Terutama si nenek yang terus mendesak Luhcinta dengan serangan-serangan ganas.
Akhirnya terpaksa Luhcinta menghajar nenek itu dengan pukulan sakti disebut
Pukulan Kasih Mendorong Bumi. Si nenek amblas ke dalam dinding batu. Ketika
kakek kekasihnya menariknya keluar dari batu, dirinya menjadi cacat mengerikan,
terutama di bagian wajah, dada dan perut. Kulit serta dagingnya terkelupas,
menyembulkan tulang putih menggidikkan!
Mata kanannya terbetot keluar! (Mengenai riwayat Lajahilio dan Luhjahilio harap
baca dua episode sebelum ini
berjudul "Rahasia Patung Menangis" dan "Rahasia Mawar Beracun").
Saat itu Hantu Langit Terjungkir telah bangkit berdiri, dua tangan menginjak
bumi, dua kaki naik ke atas. Dari balik celah-celah rambut putihnya dia
perhatikan gerak-gerik dua tamu tak diundang itu.
Si Penolong Budiman walau berdiri dengan sikap
tenang sambil rangkapkan dua tangan di depan dada
namun penuh waspada.
Luhjahilio perhatikan Hantu Langit Terjungkir dengan wajah sinis sementara mata
kanannya yang melotot keluar bergerak-gerak mengerikan. Mata kirinya melirik
sekilas pada Si Penolong Budiman. Mulutnya dipencongkan lalu dia berkata.
"Hantu Langit Terjungkir, aku mengenali siapa dirimu.
Kau bangsa manusia yang tidak pernah berdusta!"
"Terima kasih atas pujianmu itu! Siapa yang memuji biasanya membekal maksud
tersembunyi!" menyahuti
Hantu Langit Terjungkir.
Luhjahilio kembali sunggingkan wajah sinis. Jari-jari tangan kanannya yang
menempel di atas keningnya
kelihatan bergerak-gerak. Di sampingnya Lajahilio
mendekat dan berbisik. "Aku tidak takut pada manusia yang hidup menyungsang itu.

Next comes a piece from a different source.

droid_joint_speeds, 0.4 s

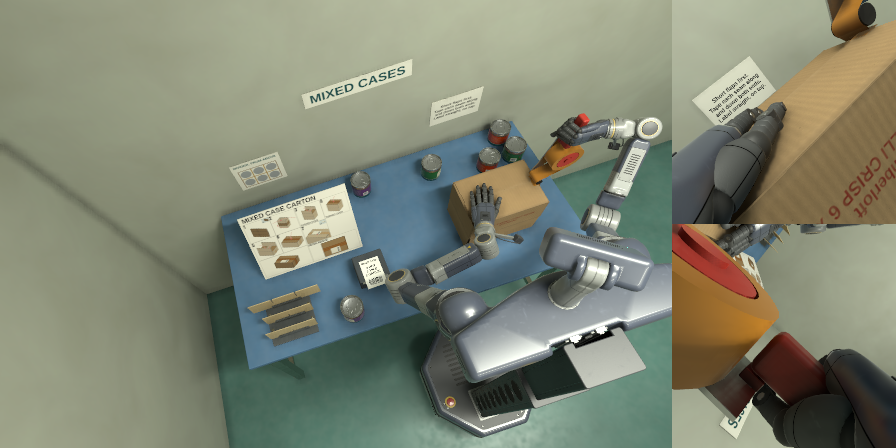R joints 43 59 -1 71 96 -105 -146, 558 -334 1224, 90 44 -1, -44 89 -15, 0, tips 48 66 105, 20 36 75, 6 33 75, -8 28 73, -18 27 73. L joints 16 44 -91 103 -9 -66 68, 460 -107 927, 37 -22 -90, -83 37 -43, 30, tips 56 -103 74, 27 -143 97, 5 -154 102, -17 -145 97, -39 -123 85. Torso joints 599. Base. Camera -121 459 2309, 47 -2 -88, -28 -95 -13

Tapi harap kau berhati-hati pada manusia yang mukanya dilapisi tanah liat hitam
itu. Kalau aku tidak salah menduga, bukankah dia berjuluk Si Penolong Budiman" Ingat,
dia yang dulu menghancurkan pedang kita dengan Ilmu Keppeng!" (Baca episode
berjudul "Rahasia Patung Menangis").
"Aku ingat!" jawab si nenek. "Tapi kau diam sajalah Lajahilio. Biar aku yang
bicara. Biar aku yang mengatur!
Kau harus bersiap-siap. Jika aku memberi isyarat kau langsung membokong Hantu
Langit Terjungkir!" Memang antara dua kekasih yang hidup selama puluhan tahun
itu si nenek memiliki ilmu silat dan kesaktian satu tingkat lebih tinggi.
Luhjahilio kemudian alihkan perhatiannya pada Hantu Langit Terjungkir. "Makhluk
yang hidupnya menyungsang, kaki ke atas kepala ke bawah. Harap kau memberitahu
di mana beradanya gadis bernama Luhcinta itu!"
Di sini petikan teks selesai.